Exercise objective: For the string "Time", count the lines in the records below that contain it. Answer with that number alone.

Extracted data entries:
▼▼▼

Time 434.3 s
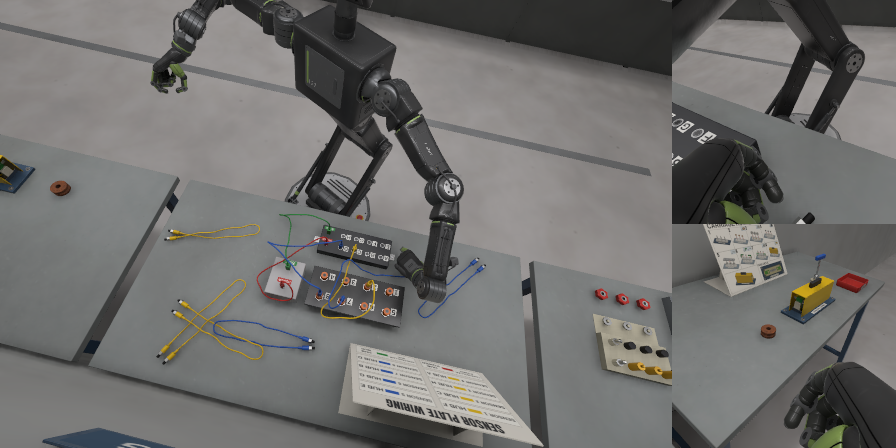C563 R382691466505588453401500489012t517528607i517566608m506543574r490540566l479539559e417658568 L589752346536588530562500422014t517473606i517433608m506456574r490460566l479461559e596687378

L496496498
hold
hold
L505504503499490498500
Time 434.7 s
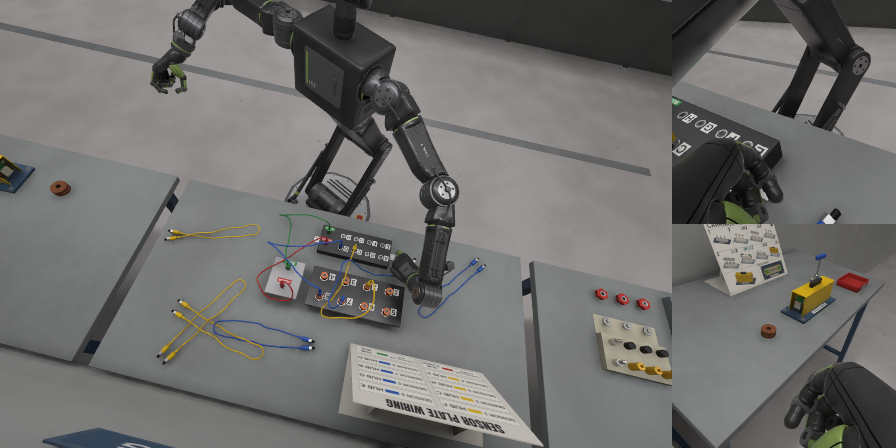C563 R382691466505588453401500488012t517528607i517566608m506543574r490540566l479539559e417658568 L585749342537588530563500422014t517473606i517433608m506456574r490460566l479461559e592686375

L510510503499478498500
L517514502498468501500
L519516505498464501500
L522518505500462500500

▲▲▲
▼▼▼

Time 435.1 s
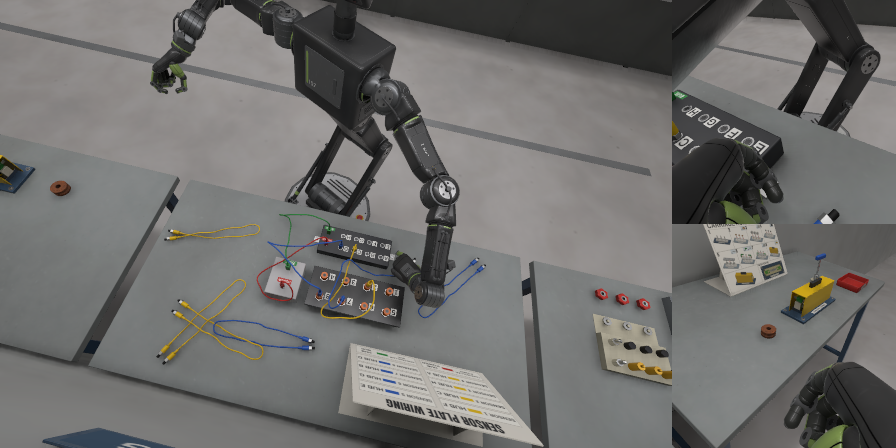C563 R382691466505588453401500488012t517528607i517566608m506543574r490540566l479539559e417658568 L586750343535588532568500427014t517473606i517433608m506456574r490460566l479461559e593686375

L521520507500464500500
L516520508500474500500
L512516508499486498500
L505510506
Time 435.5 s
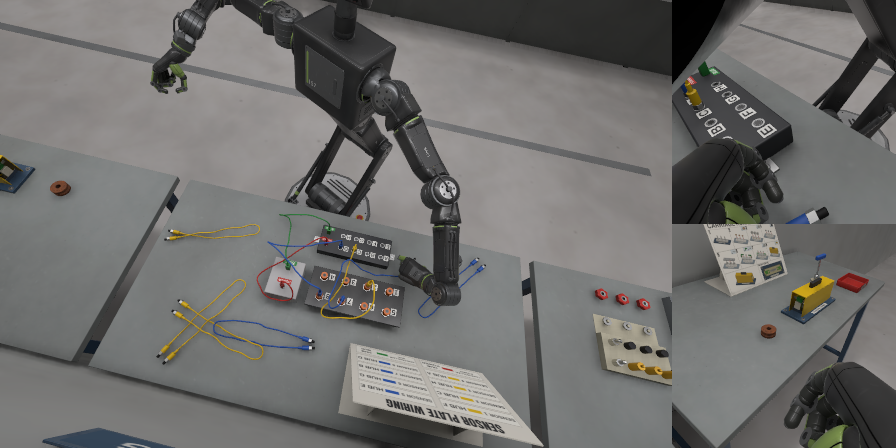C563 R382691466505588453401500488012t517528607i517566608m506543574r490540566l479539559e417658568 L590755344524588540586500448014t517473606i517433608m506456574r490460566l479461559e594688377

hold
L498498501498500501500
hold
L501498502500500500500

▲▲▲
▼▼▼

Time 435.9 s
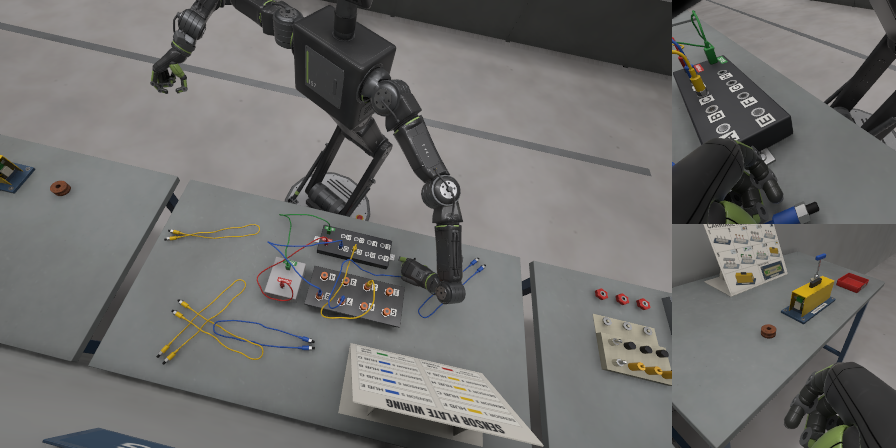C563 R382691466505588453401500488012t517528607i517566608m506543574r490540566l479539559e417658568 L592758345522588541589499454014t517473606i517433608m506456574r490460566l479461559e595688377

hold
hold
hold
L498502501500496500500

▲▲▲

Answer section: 5